Thomas Beckmann, Kayoko Beckmann sowie Yuko Kasahara auf dem Piano sowie das Vokalensemble Cantico aus Regensburg sorgten im August 2012 für einen aussergewöhnlichen Ohrenschmaus in der päpstlichen Sommerresidenz Castel Gandolfo.

Das Papstkonzert am 11.8. 2012 führte Beckmann nach vielen Jahren auch wieder mit seiner Frau Kayoko zusammen. Für dieses Konzert kam sie nach Jahren schwerer Krankheit und unzähligen Behandlungen durch den renommierten japanischen Neurochirurgen Kiyoshi Takagi nach Europa zurück. Die Pianistin kämpfte neun Jahre nach ihrem schweren Unfall dafür, ihr Niveau als Spitzenpianistin zurück zu gewinnen . Das Konzert für den Papst war ohne Zweifel ein äußerst gelungenes Comeback.
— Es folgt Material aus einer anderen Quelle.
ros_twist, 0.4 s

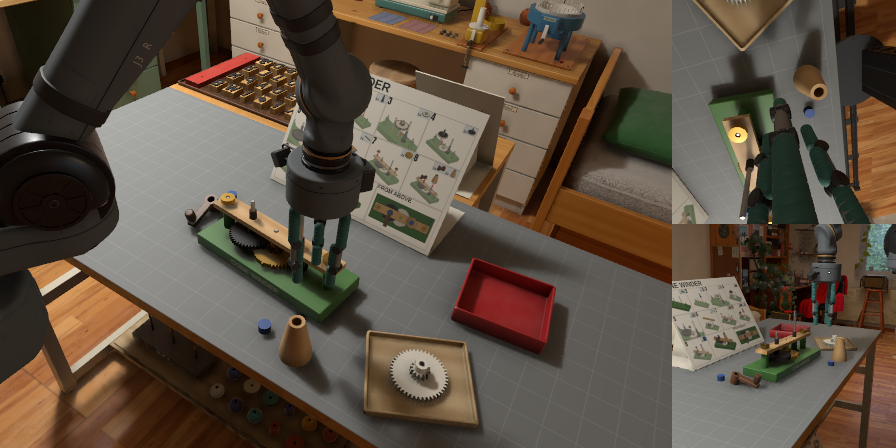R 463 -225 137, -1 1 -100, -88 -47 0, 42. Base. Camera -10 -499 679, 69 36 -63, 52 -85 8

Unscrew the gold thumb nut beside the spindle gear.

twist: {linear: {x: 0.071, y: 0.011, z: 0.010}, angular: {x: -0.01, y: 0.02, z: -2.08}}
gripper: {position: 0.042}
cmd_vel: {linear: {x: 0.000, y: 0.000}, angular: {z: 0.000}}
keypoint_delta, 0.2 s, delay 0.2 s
Wie in früheren Zeiten stand sie ihrem Mann auf dem Konzertflügel bei Beethovens A-Dur-Sonate, bei Gabriel Faure’s Elegie und bei „Nina“ von Giovanni Battista Pergolesi zur Seite. Yuko Kasahara , die mit Thomas Beckmann während Kayokos Erkrankung in vielen Konzerten spielte, begleitete in Castel Gandolfo die „Habanera“ von Maurice Ravel und beeindruckte durch ihr sensibles Spiel.
„Wir schenken Musik und werden dadurch selber beschenkt“, so brachte es Thomas Beckmann auf einen Nenner.
In seiner Ansprache bedankte sich der Papst persönlich bei den Musikern und erinnerte daran, dass gerade Künstler und Küstlerinnen besondere Antennen für die Schönheit der Schöpfung haben und eine Verpflichtung in ihren Genen haben sich für die Gleicheit aller Menschheit einzusetzen. Besonders dankte er Thomas Beckmann für seine virtuoses Cellospiel und sein unermüdliches Engagement für die Ausgegrenzten und Benachteiligten der Gesellschaft.

Musik- so der Papst zum Abschluß- sei der natürliche Begleiter der inneren Zwiesprache mit Gott.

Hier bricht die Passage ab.